Some comments and questions:

  1. Pattern uses “node” terminology. Not defined or used elsewhere.

  2. Dendrite Forest handles a route of connections from one layer of inputs (synapses to input) to a layer of outputs (neurons that activate)

  3. One distal set of connections managed by Dendrite Forest with neuron activity as input and neuron inputs as the output. Becomes prediction network.

  4. No actual neuron data structure. Workhorse is the Dendrite Forest object with arrays of inputs and outputs are passed to the parallel algorithm. Works with arrays: inputs, activity states, boosting count, overlap count, permanences

  5. Decoding is accomplished by tracing the dendrite from each active neuron back to the input cell through each connected synapse. All synapses are backtracked, so the input prediction kind of seems like it would be “noisy” based on reading the code, but if the synapses are pruned and reassigned during learning, then that noise would disappear.

  6. Boosting works during the encoding process. Boosting value accumulates for every time neuron is not activated up to a max. Selects the top most boosted neurons to be active during learning process if no other activation occurs.

  7. Only one-step prediction occurs in the current implementation. Without the mini-columns, there’s no way to do higher-order sequence prediction because input A only has one prediction value based on its learning. No other predictions are possible. (I bet if you occasionally reverse gravity in your experiment, it will simultaneously predict both up and down falling with no way to disambiguate it based on past behavior.)

  8. Is prediction biasing activation on the current input pattern? I can’t figure that out yet. Since you only have Active/Inactive states instead of the Active/Inactive/Predictive states of HTM neurons, it’s difficult to see how that would work. There is no predictive state that will inhibit competing neurons in a column either which allows for the higher order sequence learning.

  9. It might make more sense in your demos if you explicitly label or comment on what each Pattern represents. Furthermore, the same thing with what each Forest represents. Referring to them by Index makes it difficult to follow what each input/output means. I figured it out eventually.

  10. How do multiple Forests relate to each other in a single Area? I see that they are referenced indirectly depending on the number of Patterns received in a function call. Seems like a problematic design feature.

  11. Each OpenCL call operates on a single neuron and its connected synapses correct? I am guessing that’s what the uint n = get_global_id(0); index refers to.

Like the neocortex and HTM, SC may have neurons with dendrites that share the same receptive field. This would be considered a “minicolumn” or HTM column, but SC does not specify it or organize the data as such.

  1. You would also need to implement predictive states and column inhibition to replicate minicolumns.

For the demos, SC activates just 1 neuron whereas HTM would activate 2% of a population of neurons.

  1. Can you explain what you mean by this? I didn’t see anything that indicates a single neuron. I saw 64k neurons though.

#9

Thank you for your comments. It’s helpful having a fresh perspective on this project so please let me know where I could better clarify my ideas.

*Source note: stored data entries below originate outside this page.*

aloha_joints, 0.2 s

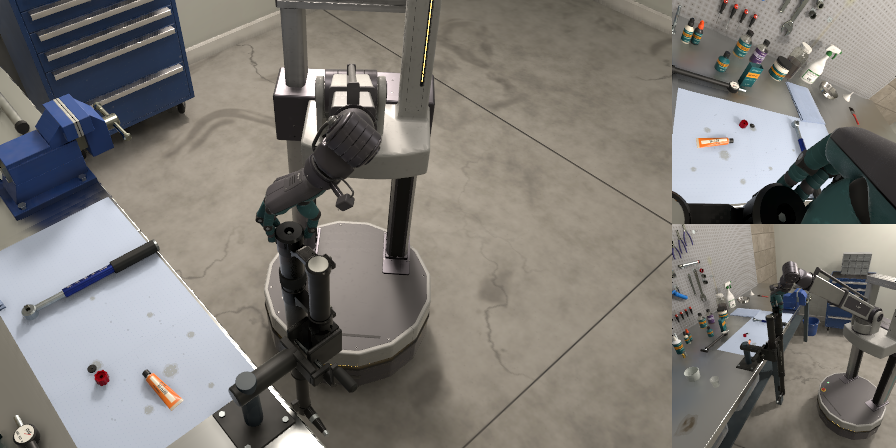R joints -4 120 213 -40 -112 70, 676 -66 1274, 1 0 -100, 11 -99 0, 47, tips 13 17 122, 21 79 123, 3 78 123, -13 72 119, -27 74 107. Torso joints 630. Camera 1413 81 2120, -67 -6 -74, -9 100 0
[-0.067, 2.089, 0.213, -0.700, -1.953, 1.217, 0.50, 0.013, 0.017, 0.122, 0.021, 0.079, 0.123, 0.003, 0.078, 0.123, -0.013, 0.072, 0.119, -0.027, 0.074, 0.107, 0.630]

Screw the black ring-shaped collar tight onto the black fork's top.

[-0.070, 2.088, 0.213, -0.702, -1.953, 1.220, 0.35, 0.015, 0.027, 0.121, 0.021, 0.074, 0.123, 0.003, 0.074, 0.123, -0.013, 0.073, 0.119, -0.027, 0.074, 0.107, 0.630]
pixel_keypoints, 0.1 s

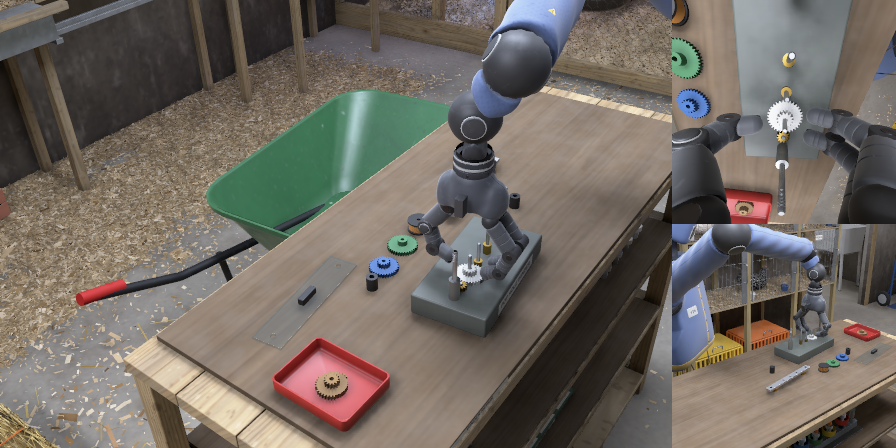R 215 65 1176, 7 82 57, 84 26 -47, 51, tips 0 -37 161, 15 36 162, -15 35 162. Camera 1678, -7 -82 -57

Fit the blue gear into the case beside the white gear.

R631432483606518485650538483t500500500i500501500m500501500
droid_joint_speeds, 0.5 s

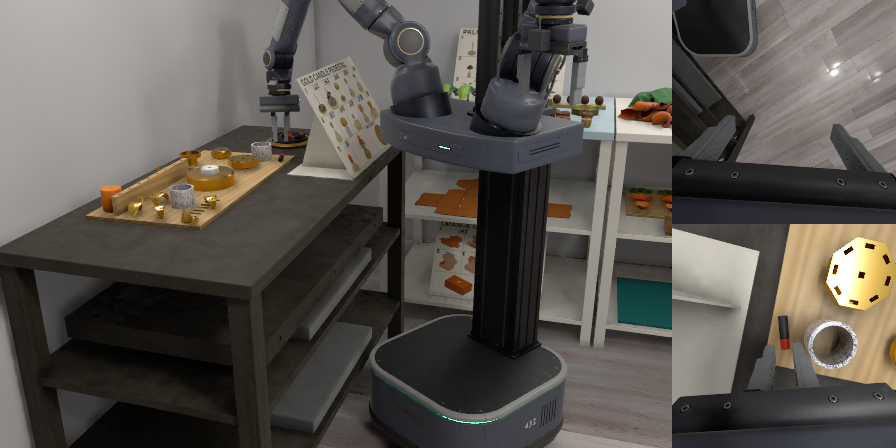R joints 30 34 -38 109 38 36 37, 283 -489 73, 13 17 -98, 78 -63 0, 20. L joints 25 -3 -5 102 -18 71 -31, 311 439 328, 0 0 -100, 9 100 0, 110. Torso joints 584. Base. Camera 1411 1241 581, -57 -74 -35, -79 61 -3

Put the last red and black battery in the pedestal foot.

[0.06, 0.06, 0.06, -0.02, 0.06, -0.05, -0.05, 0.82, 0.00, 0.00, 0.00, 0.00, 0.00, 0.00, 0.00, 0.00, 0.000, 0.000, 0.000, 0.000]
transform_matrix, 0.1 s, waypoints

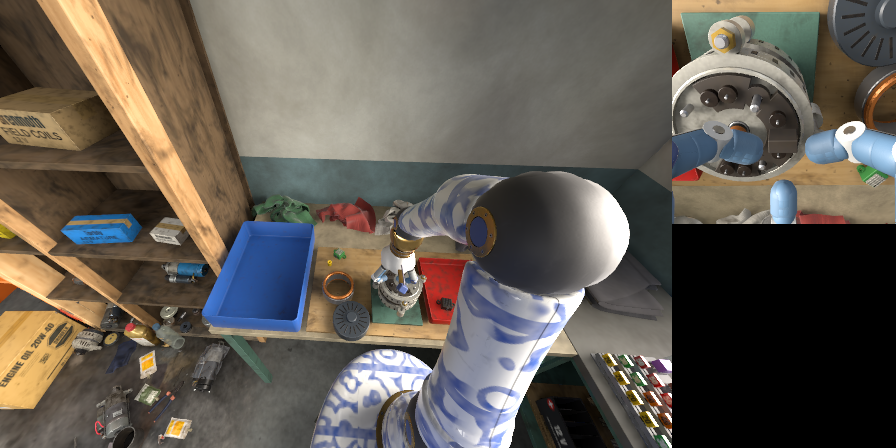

I’ve upgraded my concept diagrams. It just shows one neuron for now but I’ll add a few more to show how the algorithms operate in the vids.

image

I’ve buried nActThresh in the encode function and nPreThresh in the predict function. I plan to pull these out and make them Area class variables. Perhaps it would make sense to make a Neuron class as well for better organization.

To answer your comments and address your questions:

  1. I had some trouble with naming conventions so I threw in “node” for now as a representative of 1 element of the Opencl buffer in Pattern class. Ultimately, the class is supposed to be a vector representing the pre-synaptic inputs and/or neuron states (the outputs) of a SC area. Therefore, I am going to change my naming convention to “Stimulae” as the class name, “states” as the Opencl data buffer, and “stimulus” replacing “node” as one item in that buffer.

  2. I think that’s right. For example, forest 0 lets me calculate all neuron’s dendrite 0 overlaps in 1 OpenCL pass.

  3. Correct. Forest 0 (all neurons 1st dendrite) observe and learn from input stimulae. Forest 1 (all neurons 2nd dendrite) observe and learn from previous active neuron stimulae.

  4. Correct.

  5. Decoding looks at active (or predictive, see 8) neurons, fetches the synapse addresses of the specified forest, and stores it in a vector. For example, let’s say during a predict pass a neuron is activated by dendrite 1. Then we can grab the values in dendrite 0 because in the past we’ve seen the stimulae learned by dendrite 0 and the stimulae learned by dendrite 1 occur together.

  6. Yes, boosting helps the encode algorithm select an active neuron when unlearned stimulation occurs.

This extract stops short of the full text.